Echolocating Bats Navigate Using Acoustic Cognitive Maps

A recent study published in *Science* reveals that echolocating bats have developed an acoustic cognitive map of their home range, allowing them to navigate over kilometer-scale distances using echolocation alone. Researchers from the Max Planck Institute of Animal Behavior, the University of Konstanz, Tel Aviv University, and the Hebrew University of Jerusalem conducted this groundbreaking study.

Imagine trying to recognize your location and find your way home from any random point within a three-kilometer radius in complete darkness, relying only on a flashlight. Echolocating bats face a similar challenge, using sound waves instead of light. While bats have long been recognized for their echolocation abilities to avoid obstacles, this research led by Aya Goldshtein demonstrates that they can also identify their location after being displaced and navigate using an internal map.
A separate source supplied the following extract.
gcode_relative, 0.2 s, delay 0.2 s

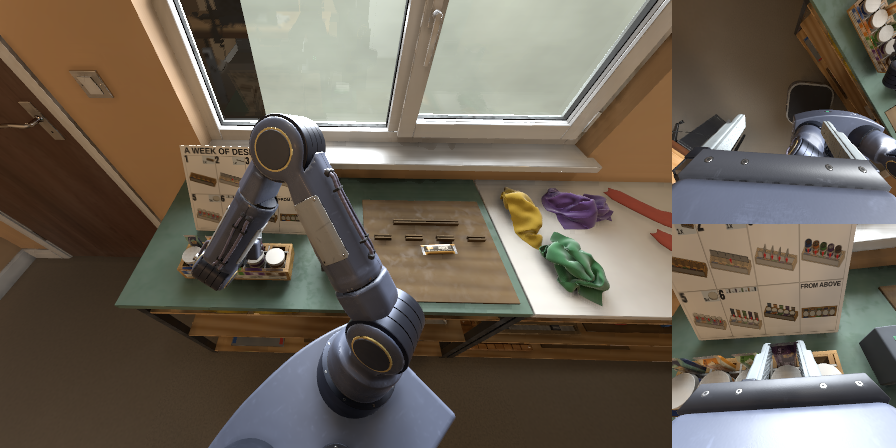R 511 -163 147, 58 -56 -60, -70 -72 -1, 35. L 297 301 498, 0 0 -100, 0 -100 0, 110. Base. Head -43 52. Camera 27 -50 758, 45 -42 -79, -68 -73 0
The study focused on Kuhl's pipistrelle (Pipistrellus kuhlii), a bat species weighing just 6 grams, in Israel's Hula Valley. Over several nights, the researchers tracked 76 bats near their roosts and relocated them within a three-kilometer radius. The bats were equipped with an innovative lightweight reverse GPS tracking system called ATLAS, which allowed for high-resolution tracking. While some bats were solely fitted with the ATLAS system, others underwent additional manipulations to assess how various senses influenced their navigation.

Remarkably, 95 percent of the bats were able to return to their roosts within minutes, relying solely on echolocation. This finding underscores the efficiency of their navigation abilities, even with a highly directional sensory system. Notably, when vision was available, bats demonstrated improved navigation. Goldshtein remarked, "We were surprised to discover that these bats also use vision... even with such small eyes, they can rely on vision under these conditions."

In addition to field experiments, the research team created a detailed map of the Hula Valley to visualize the bats' experiences during flight. The model revealed that bats prefer flying near environmental features that provide richer acoustic information, termed 'echoic entropy.' During the initial localization phase, bats exhibited a meandering flight pattern before shifting to a more directed flight toward their destination, indicating they were already aware of their location.

This study concludes that Kuhl's pipistrelles can navigate across several kilometers using echolocation alone, but they enhance their navigation performance by combining both echolocation and vision when available. After being displaced, these bats first assess their new location and then use environmental features with distinct acoustic cues as landmarks, suggesting the presence of an acoustic mental map of their home range.